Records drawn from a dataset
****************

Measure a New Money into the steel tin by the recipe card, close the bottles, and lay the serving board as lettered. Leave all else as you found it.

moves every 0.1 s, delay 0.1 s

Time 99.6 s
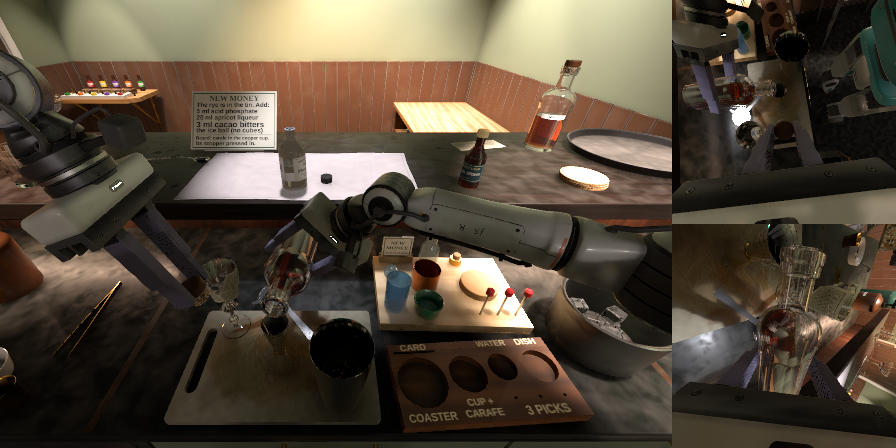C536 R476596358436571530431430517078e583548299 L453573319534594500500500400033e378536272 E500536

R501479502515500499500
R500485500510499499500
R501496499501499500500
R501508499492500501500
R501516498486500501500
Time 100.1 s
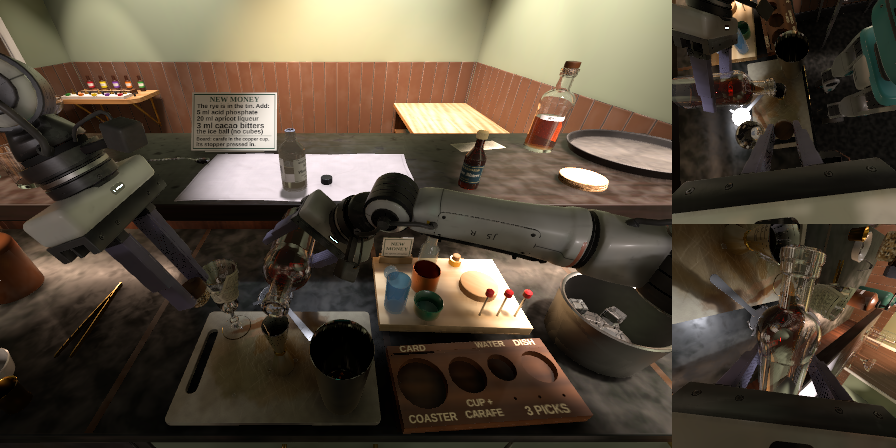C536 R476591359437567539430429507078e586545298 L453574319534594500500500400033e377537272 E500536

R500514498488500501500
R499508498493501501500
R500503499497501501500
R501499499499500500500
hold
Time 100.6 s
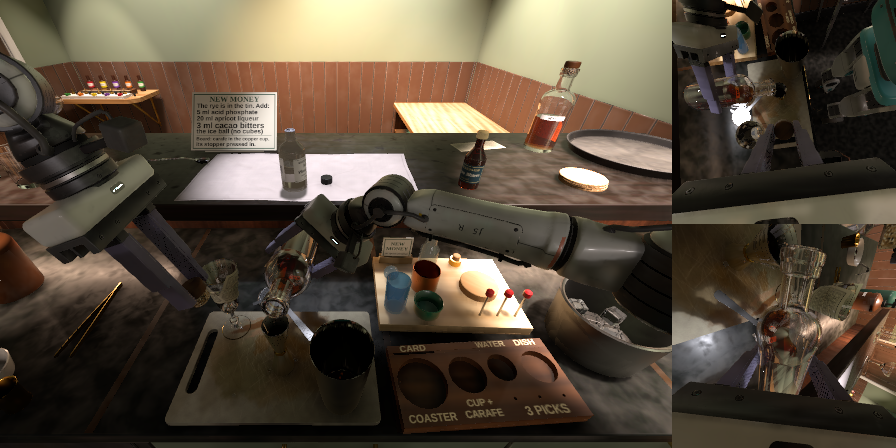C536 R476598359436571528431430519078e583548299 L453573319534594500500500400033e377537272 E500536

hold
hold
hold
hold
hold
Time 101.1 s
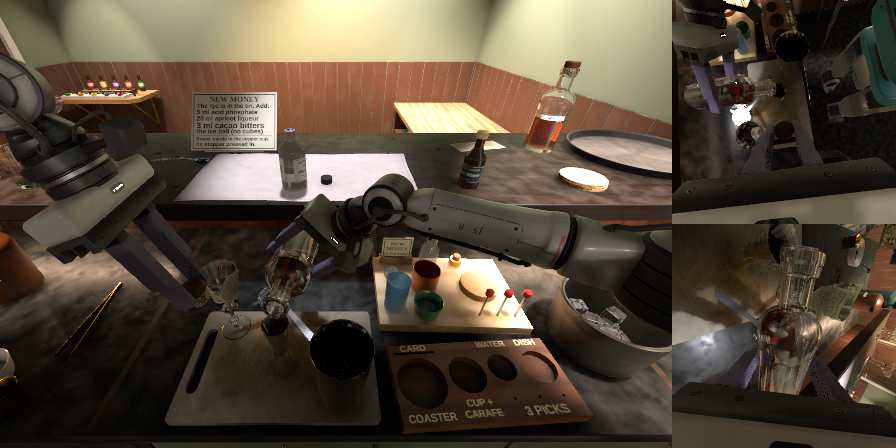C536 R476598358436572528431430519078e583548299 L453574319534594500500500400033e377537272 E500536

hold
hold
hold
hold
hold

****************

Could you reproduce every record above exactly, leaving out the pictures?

Measure a New Money into the steel tin by the recipe card, close the bottles, and lay the serving board as lettered. Leave all else as you found it.

moves every 0.1 s, delay 0.1 s

Time 99.6 s
C536 R476596358436571530431430517078e583548299 L453573319534594500500500400033e378536272 E500536

R501479502515500499500
R500485500510499499500
R501496499501499500500
R501508499492500501500
R501516498486500501500
Time 100.1 s
C536 R476591359437567539430429507078e586545298 L453574319534594500500500400033e377537272 E500536

R500514498488500501500
R499508498493501501500
R500503499497501501500
R501499499499500500500
hold
Time 100.6 s
C536 R476598359436571528431430519078e583548299 L453573319534594500500500400033e377537272 E500536

hold
hold
hold
hold
hold
Time 101.1 s
C536 R476598358436572528431430519078e583548299 L453574319534594500500500400033e377537272 E500536

hold
hold
hold
hold
hold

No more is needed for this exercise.